Similarly remarkably, the species-specific LAMP for S. haematobium amplified all gDNA from hybrid forms in addition to the pure S. haematobium gDNA. Our S. haematobium-LAMP is based on a 2522 bp sequence of S. haematobium ribosomal intergenic spacer (IGS) DNA (GenBank: AJ223838) [64] that amplifies a highly specific sub-sequence target of 199 bp of that species [44]. The IGS of Schistosoma species contains many repeats, and recombination is a relatively frequent event, although sequences of S. haematobium are well conserved within the IGS [64]. Since the molecular characterization of the hybrids showed a S. haematobium signature (either by cox1 or ITS-2 genetic profiles), amplification of the S. haematobium IGS sequence could be possible in all hybrid schistosomes tested.

Regarding urine samples analysis, we are aware that our Schistosoma spp.-LAMP has not been tested with clinical specimens, but results obtained in simulated human urine samples indicate that, although with some differences, the LAMP test is sensitive enough to detect hybrid schistosomes at a low level in urine.
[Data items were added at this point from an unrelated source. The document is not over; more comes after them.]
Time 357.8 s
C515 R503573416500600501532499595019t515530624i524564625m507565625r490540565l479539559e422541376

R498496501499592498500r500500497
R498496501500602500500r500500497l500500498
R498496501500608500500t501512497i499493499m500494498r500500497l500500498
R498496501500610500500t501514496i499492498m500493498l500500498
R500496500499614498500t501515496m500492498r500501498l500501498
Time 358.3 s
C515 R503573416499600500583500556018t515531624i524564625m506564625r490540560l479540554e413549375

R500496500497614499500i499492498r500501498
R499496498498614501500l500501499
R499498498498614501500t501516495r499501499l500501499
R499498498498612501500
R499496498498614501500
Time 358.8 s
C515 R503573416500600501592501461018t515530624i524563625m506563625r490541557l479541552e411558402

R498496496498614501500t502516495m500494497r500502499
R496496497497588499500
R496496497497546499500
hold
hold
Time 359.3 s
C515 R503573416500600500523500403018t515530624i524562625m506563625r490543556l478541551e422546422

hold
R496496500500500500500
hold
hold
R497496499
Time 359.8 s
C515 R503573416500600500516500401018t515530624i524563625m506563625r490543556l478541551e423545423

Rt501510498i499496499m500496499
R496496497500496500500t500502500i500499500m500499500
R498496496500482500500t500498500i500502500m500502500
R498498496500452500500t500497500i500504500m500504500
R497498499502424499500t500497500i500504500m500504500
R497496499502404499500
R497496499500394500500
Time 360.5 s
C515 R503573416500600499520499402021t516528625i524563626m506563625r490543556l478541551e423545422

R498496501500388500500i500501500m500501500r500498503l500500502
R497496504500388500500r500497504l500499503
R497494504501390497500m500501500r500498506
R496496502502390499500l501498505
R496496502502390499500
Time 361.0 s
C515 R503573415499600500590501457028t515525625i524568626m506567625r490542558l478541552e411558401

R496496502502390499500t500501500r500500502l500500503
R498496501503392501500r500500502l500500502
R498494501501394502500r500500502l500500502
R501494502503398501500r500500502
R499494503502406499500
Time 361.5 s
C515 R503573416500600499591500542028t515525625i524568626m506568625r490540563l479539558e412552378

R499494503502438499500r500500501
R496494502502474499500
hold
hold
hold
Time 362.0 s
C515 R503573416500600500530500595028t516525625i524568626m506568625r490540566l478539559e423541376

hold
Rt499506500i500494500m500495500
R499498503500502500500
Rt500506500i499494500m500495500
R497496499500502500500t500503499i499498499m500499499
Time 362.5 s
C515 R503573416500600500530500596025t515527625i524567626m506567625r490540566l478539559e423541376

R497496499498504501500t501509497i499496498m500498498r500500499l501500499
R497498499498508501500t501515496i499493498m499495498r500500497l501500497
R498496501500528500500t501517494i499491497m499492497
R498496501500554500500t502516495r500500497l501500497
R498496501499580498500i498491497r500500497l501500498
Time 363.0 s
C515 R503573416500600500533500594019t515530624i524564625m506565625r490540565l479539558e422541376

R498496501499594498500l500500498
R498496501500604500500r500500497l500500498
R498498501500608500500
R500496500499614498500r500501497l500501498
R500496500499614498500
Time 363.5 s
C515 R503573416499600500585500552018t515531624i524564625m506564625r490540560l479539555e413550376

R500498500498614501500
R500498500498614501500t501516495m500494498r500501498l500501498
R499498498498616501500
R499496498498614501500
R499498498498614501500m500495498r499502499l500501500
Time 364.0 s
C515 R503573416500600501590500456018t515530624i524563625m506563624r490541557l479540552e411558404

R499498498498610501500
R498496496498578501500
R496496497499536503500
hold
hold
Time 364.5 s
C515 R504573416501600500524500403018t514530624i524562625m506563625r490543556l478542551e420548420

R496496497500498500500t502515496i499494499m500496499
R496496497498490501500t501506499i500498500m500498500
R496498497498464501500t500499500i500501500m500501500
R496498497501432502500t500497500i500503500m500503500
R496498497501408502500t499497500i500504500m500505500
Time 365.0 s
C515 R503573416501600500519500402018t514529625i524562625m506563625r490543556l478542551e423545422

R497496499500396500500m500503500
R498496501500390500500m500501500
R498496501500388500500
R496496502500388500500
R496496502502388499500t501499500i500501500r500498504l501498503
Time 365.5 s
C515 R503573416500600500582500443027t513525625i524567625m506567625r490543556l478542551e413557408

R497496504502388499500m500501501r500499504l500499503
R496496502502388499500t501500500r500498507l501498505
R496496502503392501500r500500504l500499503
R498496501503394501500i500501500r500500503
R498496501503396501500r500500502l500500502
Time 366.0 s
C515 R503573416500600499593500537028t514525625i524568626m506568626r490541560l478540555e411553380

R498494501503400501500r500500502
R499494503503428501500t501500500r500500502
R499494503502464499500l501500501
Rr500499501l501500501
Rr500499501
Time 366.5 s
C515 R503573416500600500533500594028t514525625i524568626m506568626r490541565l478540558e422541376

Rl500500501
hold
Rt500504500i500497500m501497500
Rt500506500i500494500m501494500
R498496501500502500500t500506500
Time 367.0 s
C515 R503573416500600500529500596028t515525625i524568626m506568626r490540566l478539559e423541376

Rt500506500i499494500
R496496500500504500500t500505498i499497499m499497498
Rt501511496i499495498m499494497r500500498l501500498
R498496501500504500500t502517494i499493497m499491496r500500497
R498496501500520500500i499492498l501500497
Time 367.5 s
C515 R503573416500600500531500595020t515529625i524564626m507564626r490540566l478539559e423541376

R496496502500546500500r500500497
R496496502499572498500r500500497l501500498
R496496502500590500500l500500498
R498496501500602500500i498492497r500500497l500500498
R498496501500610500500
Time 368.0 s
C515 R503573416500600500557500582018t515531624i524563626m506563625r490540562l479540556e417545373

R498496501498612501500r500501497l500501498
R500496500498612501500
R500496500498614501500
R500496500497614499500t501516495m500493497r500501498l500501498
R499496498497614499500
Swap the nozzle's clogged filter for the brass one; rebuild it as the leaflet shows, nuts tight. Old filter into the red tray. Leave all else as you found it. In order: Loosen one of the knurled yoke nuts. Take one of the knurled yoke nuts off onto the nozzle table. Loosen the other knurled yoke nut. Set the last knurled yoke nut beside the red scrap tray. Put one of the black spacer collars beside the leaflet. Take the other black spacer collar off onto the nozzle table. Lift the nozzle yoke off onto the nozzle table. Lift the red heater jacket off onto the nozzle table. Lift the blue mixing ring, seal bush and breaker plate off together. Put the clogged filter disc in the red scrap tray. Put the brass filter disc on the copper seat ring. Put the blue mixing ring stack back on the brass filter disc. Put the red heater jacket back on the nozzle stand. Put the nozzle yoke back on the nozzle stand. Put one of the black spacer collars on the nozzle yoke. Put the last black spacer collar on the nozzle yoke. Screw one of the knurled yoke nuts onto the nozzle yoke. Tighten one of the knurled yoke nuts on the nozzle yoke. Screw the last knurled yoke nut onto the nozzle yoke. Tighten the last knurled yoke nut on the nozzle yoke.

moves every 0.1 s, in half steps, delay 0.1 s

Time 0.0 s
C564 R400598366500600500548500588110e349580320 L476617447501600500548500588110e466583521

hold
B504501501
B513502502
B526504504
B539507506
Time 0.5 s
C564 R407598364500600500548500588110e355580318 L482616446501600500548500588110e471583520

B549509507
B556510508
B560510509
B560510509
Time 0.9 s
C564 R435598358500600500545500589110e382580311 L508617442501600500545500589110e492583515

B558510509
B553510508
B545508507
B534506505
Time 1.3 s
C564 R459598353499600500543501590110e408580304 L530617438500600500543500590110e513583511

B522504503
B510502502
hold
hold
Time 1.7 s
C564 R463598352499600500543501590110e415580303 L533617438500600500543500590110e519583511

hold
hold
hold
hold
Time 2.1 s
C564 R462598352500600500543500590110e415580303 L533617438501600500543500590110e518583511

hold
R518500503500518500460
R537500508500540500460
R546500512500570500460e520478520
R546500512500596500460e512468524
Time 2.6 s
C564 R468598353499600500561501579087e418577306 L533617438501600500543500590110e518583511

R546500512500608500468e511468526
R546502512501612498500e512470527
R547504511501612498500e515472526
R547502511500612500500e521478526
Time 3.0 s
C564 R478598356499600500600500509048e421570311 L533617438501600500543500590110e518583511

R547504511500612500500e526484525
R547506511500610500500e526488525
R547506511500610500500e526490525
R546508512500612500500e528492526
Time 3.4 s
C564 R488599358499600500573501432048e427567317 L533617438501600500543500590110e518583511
Better results were obtained when applying a commercial kit for DNA extraction than heated urine, because of the well-known effectiveness of this procedure to isolate genomic DNA from urine samples suitable for further molecular analyses [65]. However, amplification (with the unexplainable exception in hybrid Sb-Sh/Sh) was also obtained just with heated whole urine without prior DNA extraction at an acceptable level. This inexpensive and simple rapid-heating procedure could be potentially very useful under certain circumstances when a large number of samples must be tested, mainly in low-resource settings in endemic areas.

5. Conclusions

In conclusion, the results of this preliminary study demonstrated that the genus-specific LAMP assay could be a potential molecular tool to be use for detection, not only for different pure schistosome species, but also for hybrids S. haematobium-S. bovis in urine samples. Although further research for evaluation of the assay for the application in clinical samples is required, the method is potentially adaptable for field diagnosis and disease surveillance in schistosomiasis endemic areas where human infections by schistosome hybrids are increasingly common.